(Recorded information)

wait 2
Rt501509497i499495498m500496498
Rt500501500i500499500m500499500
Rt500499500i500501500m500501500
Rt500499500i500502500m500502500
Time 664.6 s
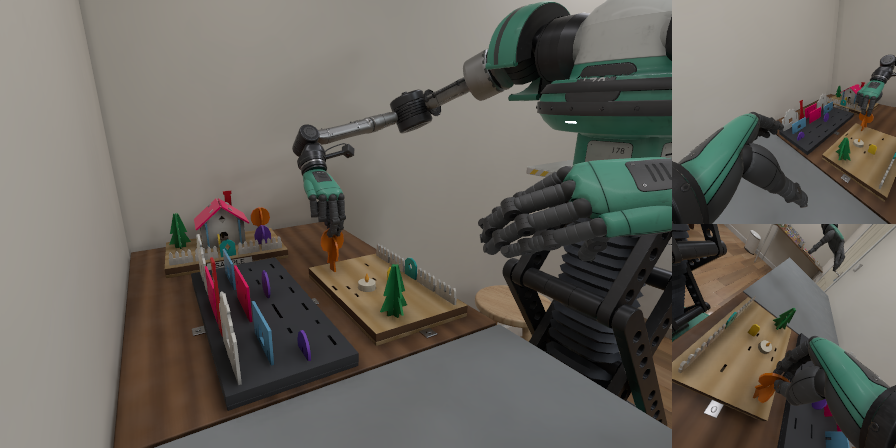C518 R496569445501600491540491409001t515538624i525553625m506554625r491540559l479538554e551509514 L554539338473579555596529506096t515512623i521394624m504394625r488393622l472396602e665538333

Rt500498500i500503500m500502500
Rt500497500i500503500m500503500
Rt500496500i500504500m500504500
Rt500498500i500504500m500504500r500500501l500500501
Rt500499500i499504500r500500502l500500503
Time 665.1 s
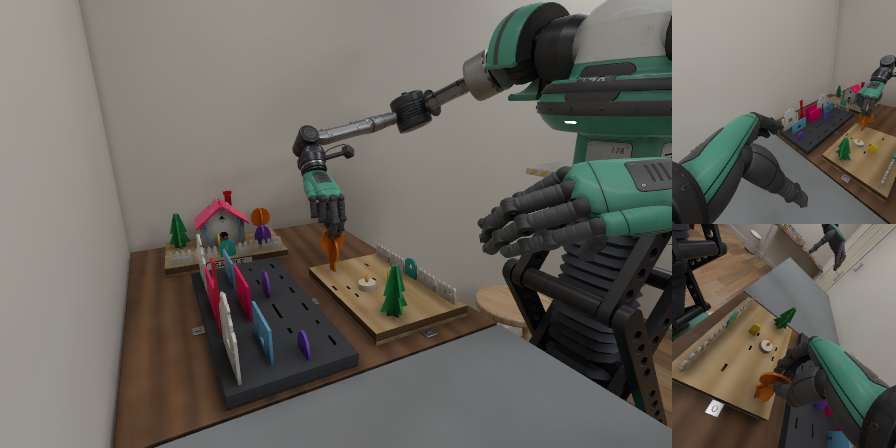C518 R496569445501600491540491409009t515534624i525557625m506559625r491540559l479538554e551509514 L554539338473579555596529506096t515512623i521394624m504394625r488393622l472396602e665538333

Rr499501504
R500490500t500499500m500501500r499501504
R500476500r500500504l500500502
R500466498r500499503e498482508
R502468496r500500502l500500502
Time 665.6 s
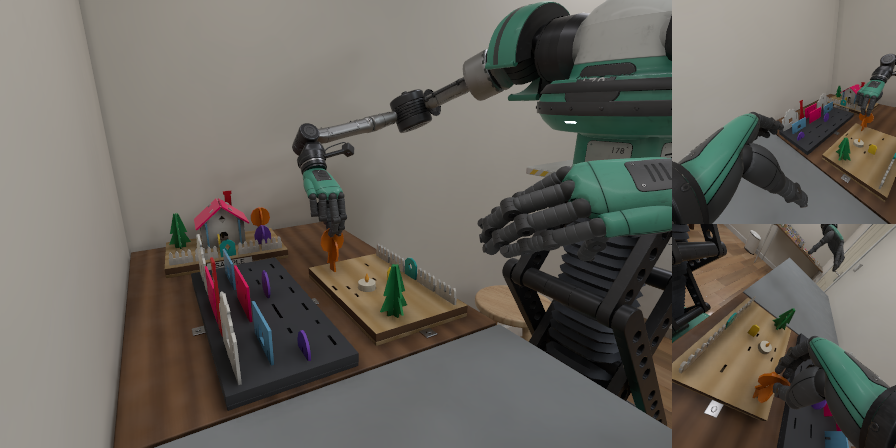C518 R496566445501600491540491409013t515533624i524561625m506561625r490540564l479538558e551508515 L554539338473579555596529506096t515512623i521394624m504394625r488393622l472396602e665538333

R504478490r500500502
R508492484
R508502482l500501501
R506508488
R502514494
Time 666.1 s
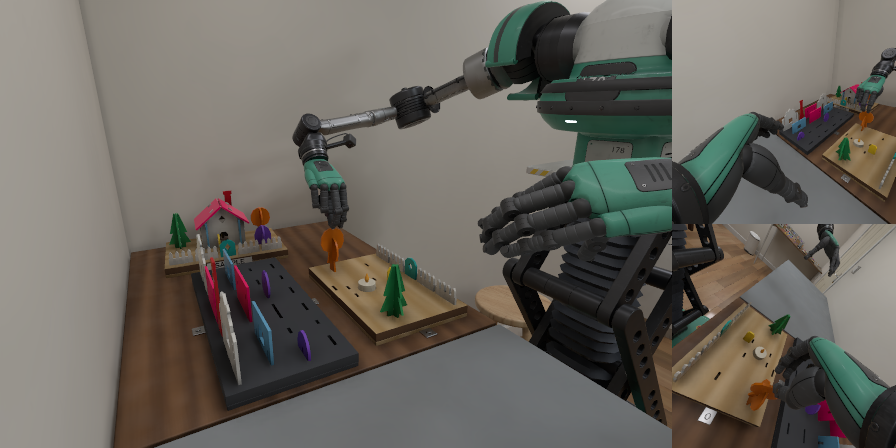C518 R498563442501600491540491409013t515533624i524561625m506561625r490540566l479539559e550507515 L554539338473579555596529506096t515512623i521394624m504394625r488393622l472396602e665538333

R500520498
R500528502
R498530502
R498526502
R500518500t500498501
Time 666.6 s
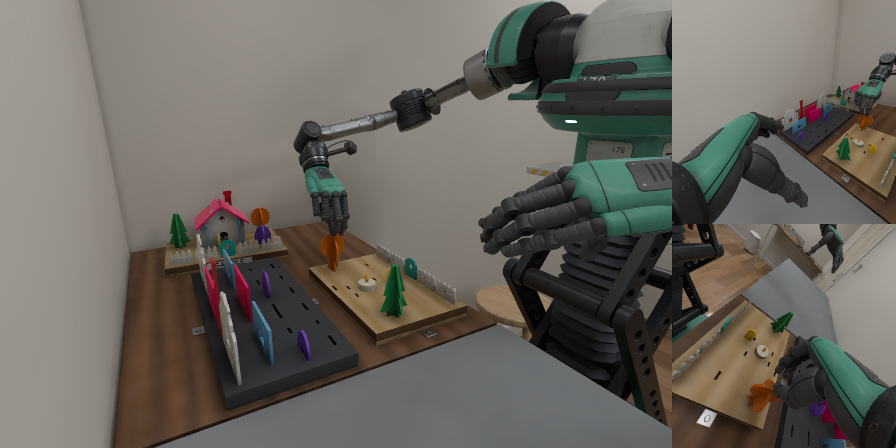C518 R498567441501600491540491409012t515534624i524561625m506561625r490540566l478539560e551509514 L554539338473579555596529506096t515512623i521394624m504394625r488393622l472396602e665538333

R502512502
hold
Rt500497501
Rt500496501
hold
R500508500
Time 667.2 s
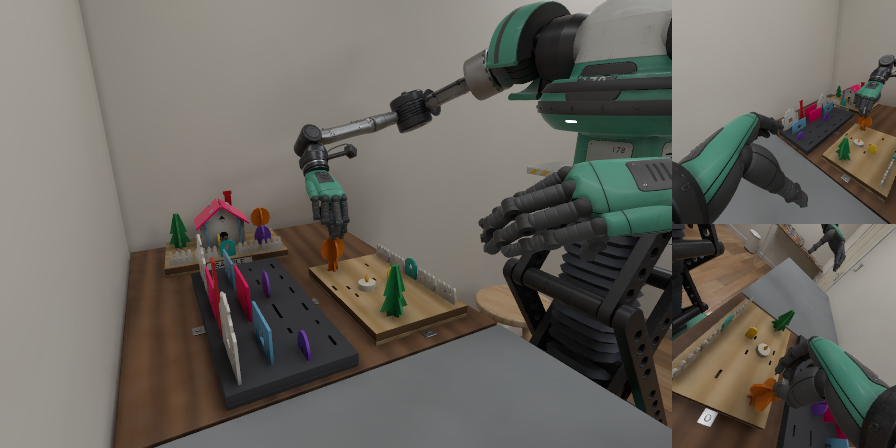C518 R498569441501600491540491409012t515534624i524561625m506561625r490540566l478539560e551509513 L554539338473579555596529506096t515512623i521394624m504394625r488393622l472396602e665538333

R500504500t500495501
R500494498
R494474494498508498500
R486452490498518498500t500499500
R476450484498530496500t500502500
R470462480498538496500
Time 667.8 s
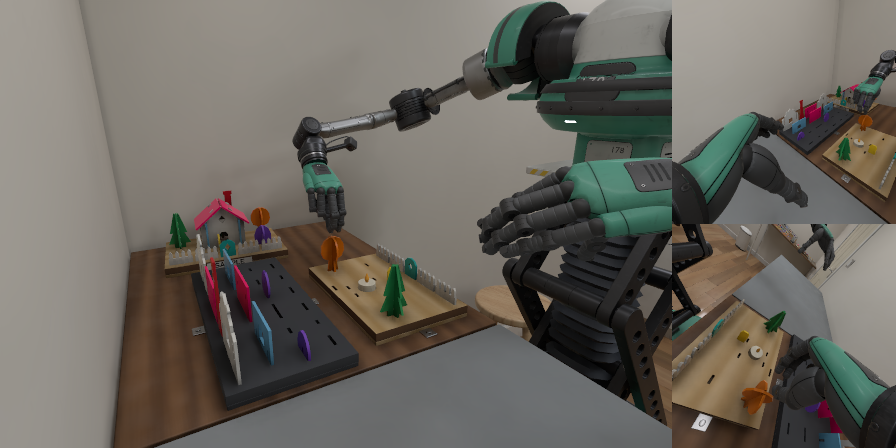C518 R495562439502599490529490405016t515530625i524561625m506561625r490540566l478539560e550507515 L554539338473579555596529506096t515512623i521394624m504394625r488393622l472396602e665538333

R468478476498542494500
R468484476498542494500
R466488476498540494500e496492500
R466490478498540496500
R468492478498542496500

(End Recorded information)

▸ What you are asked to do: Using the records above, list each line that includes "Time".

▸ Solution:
Time 664.6 s
Time 665.1 s
Time 665.6 s
Time 666.1 s
Time 666.6 s
Time 667.2 s
Time 667.8 s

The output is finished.